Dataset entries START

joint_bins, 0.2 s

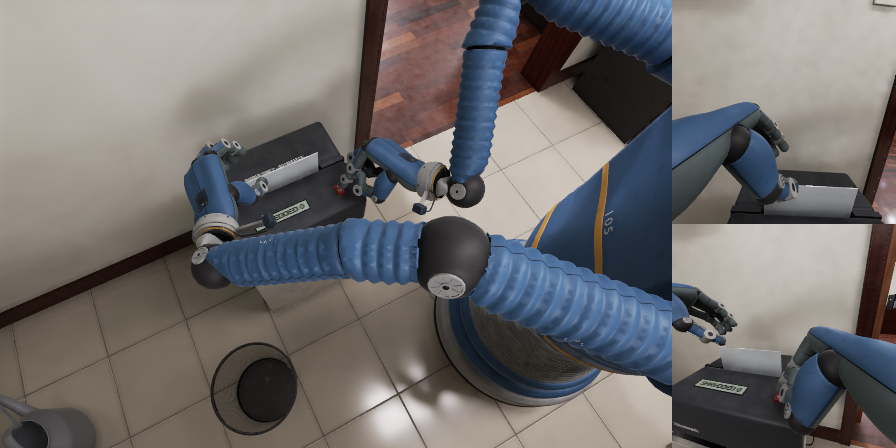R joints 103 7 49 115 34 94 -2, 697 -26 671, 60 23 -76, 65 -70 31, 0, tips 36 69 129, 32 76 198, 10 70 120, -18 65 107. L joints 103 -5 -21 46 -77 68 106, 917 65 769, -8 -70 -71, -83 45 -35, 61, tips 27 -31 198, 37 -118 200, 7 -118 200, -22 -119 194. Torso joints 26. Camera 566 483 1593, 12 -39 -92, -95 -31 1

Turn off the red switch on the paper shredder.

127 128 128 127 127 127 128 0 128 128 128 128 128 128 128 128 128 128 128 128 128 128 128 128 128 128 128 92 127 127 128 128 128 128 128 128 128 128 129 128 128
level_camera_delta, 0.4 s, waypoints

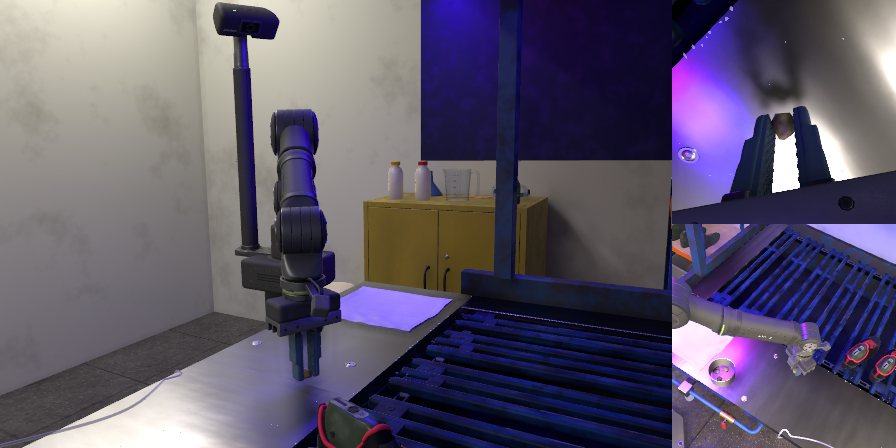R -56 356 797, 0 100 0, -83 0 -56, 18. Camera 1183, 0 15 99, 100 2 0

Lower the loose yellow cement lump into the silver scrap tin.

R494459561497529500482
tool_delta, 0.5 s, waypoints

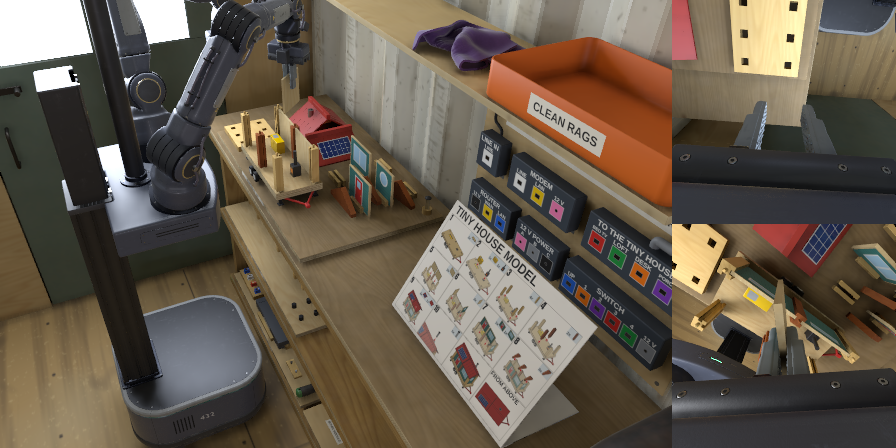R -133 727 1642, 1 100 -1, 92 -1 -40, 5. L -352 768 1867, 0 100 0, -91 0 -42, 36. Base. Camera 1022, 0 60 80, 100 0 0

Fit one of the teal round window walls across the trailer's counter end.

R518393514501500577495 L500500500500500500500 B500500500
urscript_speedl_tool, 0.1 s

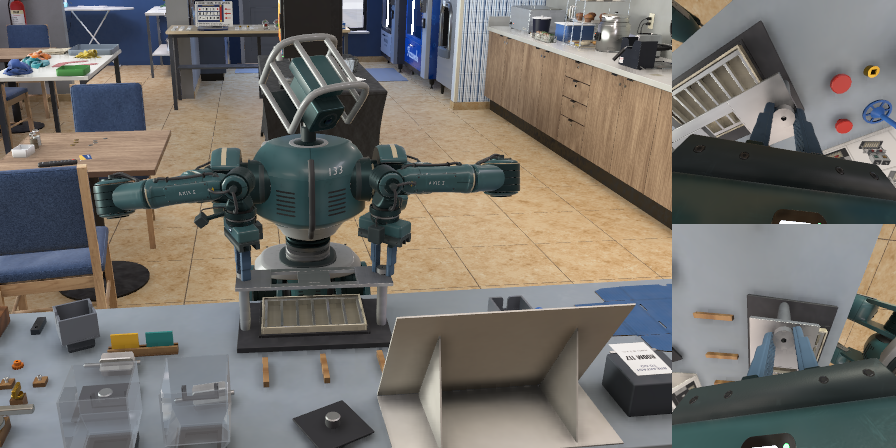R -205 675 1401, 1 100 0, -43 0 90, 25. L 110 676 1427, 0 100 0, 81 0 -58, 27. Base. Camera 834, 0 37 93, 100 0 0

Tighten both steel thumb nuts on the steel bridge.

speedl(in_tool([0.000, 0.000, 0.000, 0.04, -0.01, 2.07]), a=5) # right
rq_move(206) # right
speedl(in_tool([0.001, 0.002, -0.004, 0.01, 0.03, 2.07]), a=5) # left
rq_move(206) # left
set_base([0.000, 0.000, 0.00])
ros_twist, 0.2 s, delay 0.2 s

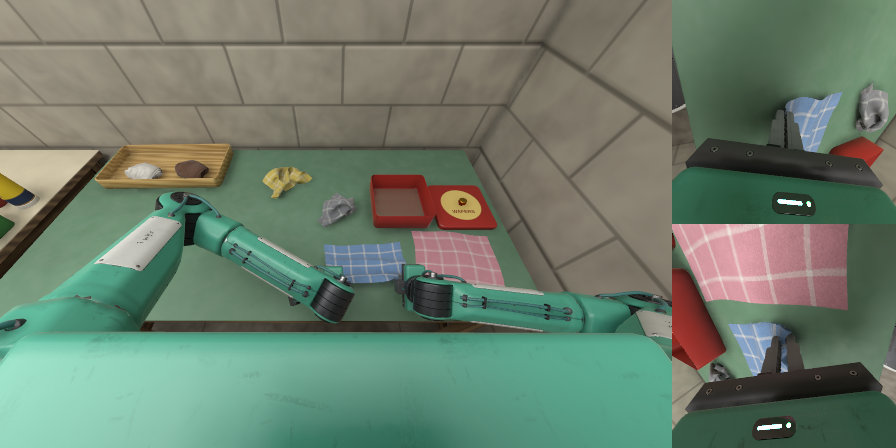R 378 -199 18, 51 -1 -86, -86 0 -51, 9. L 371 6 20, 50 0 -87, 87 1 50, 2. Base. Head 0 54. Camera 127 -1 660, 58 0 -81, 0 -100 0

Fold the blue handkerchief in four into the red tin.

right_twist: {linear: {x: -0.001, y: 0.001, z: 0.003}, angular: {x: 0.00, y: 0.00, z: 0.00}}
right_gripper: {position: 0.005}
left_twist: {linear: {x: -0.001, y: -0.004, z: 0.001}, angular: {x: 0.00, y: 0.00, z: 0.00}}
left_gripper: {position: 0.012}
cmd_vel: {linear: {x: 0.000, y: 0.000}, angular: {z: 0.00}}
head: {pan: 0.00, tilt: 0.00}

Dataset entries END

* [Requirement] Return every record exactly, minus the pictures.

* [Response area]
joint_bins, 0.2 s

R joints 103 7 49 115 34 94 -2, 697 -26 671, 60 23 -76, 65 -70 31, 0, tips 36 69 129, 32 76 198, 10 70 120, -18 65 107. L joints 103 -5 -21 46 -77 68 106, 917 65 769, -8 -70 -71, -83 45 -35, 61, tips 27 -31 198, 37 -118 200, 7 -118 200, -22 -119 194. Torso joints 26. Camera 566 483 1593, 12 -39 -92, -95 -31 1

Turn off the red switch on the paper shredder.

127 128 128 127 127 127 128 0 128 128 128 128 128 128 128 128 128 128 128 128 128 128 128 128 128 128 128 92 127 127 128 128 128 128 128 128 128 128 129 128 128
level_camera_delta, 0.4 s, waypoints

R -56 356 797, 0 100 0, -83 0 -56, 18. Camera 1183, 0 15 99, 100 2 0

Lower the loose yellow cement lump into the silver scrap tin.

R494459561497529500482
tool_delta, 0.5 s, waypoints

R -133 727 1642, 1 100 -1, 92 -1 -40, 5. L -352 768 1867, 0 100 0, -91 0 -42, 36. Base. Camera 1022, 0 60 80, 100 0 0

Fit one of the teal round window walls across the trailer's counter end.

R518393514501500577495 L500500500500500500500 B500500500
urscript_speedl_tool, 0.1 s

R -205 675 1401, 1 100 0, -43 0 90, 25. L 110 676 1427, 0 100 0, 81 0 -58, 27. Base. Camera 834, 0 37 93, 100 0 0

Tighten both steel thumb nuts on the steel bridge.

speedl(in_tool([0.000, 0.000, 0.000, 0.04, -0.01, 2.07]), a=5) # right
rq_move(206) # right
speedl(in_tool([0.001, 0.002, -0.004, 0.01, 0.03, 2.07]), a=5) # left
rq_move(206) # left
set_base([0.000, 0.000, 0.00])
ros_twist, 0.2 s, delay 0.2 s

R 378 -199 18, 51 -1 -86, -86 0 -51, 9. L 371 6 20, 50 0 -87, 87 1 50, 2. Base. Head 0 54. Camera 127 -1 660, 58 0 -81, 0 -100 0

Fold the blue handkerchief in four into the red tin.

right_twist: {linear: {x: -0.001, y: 0.001, z: 0.003}, angular: {x: 0.00, y: 0.00, z: 0.00}}
right_gripper: {position: 0.005}
left_twist: {linear: {x: -0.001, y: -0.004, z: 0.001}, angular: {x: 0.00, y: 0.00, z: 0.00}}
left_gripper: {position: 0.012}
cmd_vel: {linear: {x: 0.000, y: 0.000}, angular: {z: 0.00}}
head: {pan: 0.00, tilt: 0.00}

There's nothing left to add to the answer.